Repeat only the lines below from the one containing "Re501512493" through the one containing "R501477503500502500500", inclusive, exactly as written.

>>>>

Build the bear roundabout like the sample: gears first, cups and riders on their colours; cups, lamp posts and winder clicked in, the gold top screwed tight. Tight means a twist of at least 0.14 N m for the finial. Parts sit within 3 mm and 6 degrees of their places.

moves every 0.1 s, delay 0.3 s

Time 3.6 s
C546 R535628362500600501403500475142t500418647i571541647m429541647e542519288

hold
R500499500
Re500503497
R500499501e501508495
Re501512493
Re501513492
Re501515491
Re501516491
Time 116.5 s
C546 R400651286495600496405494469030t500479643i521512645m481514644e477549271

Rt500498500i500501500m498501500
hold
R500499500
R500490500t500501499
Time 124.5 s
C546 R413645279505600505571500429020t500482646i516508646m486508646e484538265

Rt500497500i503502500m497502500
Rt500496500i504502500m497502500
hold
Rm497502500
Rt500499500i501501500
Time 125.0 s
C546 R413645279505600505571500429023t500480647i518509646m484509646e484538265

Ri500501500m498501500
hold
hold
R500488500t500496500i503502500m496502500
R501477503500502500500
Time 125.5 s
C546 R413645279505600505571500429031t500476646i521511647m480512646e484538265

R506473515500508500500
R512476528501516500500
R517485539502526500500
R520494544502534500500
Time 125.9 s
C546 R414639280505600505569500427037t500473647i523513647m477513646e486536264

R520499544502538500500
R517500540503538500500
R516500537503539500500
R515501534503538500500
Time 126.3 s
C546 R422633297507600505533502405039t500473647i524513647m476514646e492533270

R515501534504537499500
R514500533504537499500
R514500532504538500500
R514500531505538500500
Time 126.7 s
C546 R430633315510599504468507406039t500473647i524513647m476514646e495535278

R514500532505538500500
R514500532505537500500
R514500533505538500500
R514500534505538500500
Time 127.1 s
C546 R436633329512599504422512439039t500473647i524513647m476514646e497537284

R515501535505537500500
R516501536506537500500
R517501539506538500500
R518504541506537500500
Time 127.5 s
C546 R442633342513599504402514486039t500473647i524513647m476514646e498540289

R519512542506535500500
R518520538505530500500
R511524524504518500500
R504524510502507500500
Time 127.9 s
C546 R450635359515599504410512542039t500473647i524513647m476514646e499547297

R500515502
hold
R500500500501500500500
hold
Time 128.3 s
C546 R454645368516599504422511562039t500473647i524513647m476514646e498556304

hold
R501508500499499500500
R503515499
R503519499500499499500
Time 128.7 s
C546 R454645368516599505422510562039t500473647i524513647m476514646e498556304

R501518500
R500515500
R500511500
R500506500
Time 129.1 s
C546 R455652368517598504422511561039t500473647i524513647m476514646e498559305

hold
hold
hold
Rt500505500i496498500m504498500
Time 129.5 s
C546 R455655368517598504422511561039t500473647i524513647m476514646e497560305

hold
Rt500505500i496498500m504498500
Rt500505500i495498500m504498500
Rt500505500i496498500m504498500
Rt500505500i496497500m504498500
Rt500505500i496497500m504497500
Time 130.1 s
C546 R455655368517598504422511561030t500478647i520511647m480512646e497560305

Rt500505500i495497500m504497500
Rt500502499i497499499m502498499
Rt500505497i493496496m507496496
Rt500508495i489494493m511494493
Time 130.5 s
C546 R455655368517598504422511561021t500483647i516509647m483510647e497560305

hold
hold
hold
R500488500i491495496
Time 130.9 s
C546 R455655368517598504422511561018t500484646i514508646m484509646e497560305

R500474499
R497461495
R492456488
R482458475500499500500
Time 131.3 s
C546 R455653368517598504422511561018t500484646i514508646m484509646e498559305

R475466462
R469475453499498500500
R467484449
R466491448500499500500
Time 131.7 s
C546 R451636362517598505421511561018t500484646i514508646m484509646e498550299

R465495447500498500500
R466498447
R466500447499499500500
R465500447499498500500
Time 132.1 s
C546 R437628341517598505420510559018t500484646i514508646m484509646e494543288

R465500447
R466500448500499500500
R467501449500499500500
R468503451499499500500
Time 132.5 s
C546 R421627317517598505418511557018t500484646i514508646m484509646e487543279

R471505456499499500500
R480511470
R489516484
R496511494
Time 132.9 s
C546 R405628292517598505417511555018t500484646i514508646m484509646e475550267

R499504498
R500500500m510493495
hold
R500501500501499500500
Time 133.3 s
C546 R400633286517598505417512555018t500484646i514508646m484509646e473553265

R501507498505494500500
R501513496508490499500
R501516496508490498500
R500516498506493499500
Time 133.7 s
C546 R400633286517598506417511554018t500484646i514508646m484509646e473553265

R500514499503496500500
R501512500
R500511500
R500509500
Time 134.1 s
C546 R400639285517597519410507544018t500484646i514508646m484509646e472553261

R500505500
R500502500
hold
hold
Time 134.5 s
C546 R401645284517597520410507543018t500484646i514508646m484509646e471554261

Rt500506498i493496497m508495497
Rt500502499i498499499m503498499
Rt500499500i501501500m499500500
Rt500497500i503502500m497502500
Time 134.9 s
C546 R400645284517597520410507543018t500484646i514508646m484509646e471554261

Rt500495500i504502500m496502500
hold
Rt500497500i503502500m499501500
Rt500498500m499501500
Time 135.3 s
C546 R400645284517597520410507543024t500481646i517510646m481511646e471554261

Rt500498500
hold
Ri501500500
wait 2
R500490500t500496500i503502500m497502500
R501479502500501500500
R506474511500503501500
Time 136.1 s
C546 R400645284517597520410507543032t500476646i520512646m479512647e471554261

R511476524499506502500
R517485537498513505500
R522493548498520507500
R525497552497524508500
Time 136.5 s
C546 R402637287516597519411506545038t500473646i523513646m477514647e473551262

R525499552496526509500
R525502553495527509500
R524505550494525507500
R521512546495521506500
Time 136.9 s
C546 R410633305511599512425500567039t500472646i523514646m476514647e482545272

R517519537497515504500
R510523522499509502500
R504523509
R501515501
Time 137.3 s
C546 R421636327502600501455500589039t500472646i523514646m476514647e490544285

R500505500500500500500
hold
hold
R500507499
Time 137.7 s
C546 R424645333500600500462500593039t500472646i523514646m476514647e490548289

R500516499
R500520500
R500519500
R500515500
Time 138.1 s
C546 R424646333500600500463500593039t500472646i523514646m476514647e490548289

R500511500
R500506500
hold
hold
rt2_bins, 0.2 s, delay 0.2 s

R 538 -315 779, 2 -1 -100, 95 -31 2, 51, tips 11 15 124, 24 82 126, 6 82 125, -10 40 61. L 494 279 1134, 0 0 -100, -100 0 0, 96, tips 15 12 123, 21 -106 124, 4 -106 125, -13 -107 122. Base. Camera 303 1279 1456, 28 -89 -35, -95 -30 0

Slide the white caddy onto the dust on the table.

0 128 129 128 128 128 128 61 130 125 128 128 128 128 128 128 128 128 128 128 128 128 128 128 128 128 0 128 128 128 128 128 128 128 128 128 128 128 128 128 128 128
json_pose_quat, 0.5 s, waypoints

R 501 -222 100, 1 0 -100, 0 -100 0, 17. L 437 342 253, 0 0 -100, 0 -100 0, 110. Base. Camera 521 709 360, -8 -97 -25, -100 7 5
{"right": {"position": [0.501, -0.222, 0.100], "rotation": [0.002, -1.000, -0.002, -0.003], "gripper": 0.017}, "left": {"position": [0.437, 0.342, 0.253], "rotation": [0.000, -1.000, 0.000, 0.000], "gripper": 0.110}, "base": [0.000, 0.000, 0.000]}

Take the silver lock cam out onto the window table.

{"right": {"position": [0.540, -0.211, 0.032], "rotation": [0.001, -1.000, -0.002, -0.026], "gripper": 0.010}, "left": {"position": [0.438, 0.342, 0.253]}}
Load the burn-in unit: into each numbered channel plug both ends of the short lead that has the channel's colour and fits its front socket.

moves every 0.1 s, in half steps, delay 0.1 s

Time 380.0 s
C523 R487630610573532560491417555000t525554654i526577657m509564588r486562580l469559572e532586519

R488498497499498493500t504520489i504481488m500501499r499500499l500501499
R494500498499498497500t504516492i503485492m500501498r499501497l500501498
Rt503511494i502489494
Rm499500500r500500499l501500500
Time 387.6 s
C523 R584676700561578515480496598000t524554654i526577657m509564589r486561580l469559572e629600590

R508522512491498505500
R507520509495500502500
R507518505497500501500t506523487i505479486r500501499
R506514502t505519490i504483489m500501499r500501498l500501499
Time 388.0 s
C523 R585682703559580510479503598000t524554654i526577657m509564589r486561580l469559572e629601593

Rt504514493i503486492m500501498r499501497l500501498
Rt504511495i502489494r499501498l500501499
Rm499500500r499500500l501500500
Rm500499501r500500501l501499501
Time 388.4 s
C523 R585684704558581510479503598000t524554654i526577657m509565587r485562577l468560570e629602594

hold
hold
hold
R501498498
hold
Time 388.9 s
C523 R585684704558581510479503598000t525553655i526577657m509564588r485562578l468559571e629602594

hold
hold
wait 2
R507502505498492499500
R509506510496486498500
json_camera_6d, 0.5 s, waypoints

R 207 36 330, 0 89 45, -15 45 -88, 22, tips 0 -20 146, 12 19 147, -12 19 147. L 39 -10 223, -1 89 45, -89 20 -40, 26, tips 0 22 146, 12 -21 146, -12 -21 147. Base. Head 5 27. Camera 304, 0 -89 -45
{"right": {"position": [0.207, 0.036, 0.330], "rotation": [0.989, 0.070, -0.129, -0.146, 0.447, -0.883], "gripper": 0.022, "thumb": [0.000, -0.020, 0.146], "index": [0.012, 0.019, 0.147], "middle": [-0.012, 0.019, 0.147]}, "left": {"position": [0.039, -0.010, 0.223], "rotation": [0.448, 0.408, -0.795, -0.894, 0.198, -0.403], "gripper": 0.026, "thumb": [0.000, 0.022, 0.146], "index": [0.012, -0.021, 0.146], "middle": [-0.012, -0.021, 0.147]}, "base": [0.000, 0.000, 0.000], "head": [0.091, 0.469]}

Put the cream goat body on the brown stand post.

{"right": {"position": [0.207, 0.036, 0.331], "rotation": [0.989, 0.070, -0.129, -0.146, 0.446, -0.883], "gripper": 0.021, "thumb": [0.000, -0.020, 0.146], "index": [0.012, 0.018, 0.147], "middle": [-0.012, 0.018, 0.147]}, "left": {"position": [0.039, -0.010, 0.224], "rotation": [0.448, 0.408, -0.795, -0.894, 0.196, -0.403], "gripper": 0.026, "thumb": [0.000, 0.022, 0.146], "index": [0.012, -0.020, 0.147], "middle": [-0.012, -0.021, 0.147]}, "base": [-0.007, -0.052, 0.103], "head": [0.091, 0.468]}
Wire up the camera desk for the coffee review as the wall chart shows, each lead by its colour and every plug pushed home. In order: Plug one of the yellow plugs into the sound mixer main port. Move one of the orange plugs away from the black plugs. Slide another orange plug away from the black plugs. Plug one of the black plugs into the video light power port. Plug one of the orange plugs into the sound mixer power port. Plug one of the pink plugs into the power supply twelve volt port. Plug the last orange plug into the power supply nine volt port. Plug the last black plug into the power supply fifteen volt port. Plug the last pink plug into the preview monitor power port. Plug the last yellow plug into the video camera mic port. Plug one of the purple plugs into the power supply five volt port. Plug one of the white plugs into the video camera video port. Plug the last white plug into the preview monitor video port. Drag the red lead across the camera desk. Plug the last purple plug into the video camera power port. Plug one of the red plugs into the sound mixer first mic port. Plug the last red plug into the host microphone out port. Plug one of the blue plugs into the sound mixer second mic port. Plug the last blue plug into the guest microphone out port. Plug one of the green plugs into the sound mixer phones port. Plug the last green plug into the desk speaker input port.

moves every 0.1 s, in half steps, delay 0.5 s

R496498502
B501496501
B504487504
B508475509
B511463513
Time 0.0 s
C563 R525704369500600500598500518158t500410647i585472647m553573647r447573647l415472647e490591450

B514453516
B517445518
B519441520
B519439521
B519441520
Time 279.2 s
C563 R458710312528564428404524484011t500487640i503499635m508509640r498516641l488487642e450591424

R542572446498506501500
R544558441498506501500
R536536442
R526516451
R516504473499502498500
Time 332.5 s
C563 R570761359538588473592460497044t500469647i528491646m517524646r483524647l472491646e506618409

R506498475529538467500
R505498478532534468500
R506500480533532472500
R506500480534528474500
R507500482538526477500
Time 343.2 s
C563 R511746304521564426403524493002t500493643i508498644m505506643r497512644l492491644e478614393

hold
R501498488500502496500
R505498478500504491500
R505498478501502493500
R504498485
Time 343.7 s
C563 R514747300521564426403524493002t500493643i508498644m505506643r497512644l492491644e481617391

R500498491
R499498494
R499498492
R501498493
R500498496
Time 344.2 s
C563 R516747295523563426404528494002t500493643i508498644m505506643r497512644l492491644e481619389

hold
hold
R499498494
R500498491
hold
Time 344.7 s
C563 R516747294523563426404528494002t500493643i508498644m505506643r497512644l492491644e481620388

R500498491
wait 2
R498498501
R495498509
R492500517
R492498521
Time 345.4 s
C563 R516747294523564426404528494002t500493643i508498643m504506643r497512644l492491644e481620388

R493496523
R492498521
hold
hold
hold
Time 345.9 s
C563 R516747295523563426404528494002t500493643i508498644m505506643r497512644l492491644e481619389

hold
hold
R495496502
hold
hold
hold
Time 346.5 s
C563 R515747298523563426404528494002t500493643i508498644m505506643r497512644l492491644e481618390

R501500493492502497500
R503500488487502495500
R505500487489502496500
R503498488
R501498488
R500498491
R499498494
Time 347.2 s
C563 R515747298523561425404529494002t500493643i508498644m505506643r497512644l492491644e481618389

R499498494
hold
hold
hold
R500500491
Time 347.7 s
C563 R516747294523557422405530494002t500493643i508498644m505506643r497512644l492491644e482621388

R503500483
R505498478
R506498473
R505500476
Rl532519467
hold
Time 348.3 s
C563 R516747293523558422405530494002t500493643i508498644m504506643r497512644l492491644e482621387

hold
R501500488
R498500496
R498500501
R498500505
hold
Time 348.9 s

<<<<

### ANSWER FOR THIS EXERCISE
Re501512493
Re501513492
Re501515491
Re501516491
Time 116.5 s
C546 R400651286495600496405494469030t500479643i521512645m481514644e477549271

Rt500498500i500501500m498501500
hold
R500499500
R500490500t500501499
Time 124.5 s
C546 R413645279505600505571500429020t500482646i516508646m486508646e484538265

Rt500497500i503502500m497502500
Rt500496500i504502500m497502500
hold
Rm497502500
Rt500499500i501501500
Time 125.0 s
C546 R413645279505600505571500429023t500480647i518509646m484509646e484538265

Ri500501500m498501500
hold
hold
R500488500t500496500i503502500m496502500
R501477503500502500500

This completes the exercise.